I think there's no doubting that AAS is predominantly a physical advantage - I would be surprised if there was a mental advantage unless the athlete was unusually mentally weak. But it only really works over a period of time by allowing you train harder than otherwise would have been able to. Those with the mental attitude to train like a maniac will take the most advantage of AAS.
 
It would depend on the drug. "game day" PEDs like stimulants could have a mental component.

I think there's no doubting that AAS is predominantly a physical advantage - I would be surprised if there was a mental advantage unless the athlete was unusually mentally weak. But it only really works over a period of time by allowing you train harder than otherwise would have been able to. Those with the mental attitude to train like a maniac will take the most advantage of AAS.

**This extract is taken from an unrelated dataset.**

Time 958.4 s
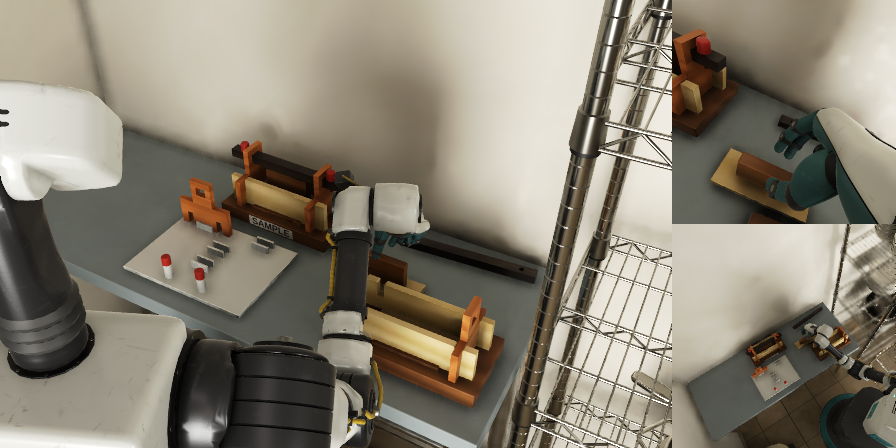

There was a study done but fucked if I can find it again. They gave one group placebo and told them it was gear and another group nothing. The group taking the placebo gear gained much more muscle and strength than the group that didnt take anything.
 
There was a study done but fucked if I can find it again. They gave one group placebo and told them it was gear and another group nothing. The group taking the placebo gear gained much more muscle and strength than the group that didnt take anything.

Well there you go!

On the other hand, there was a generation of Eastern Bloc athletes who were involuntarily doped by their coaches and dominated sport until the West caught up. Pretty sure the athletes were just told they were "vitamins". This is what pioneered AAS supplementation for sport in the first place.

An interesting study would be to use a group given steroids as the control group, and see how strong the placebo effect is relative to the physical changes.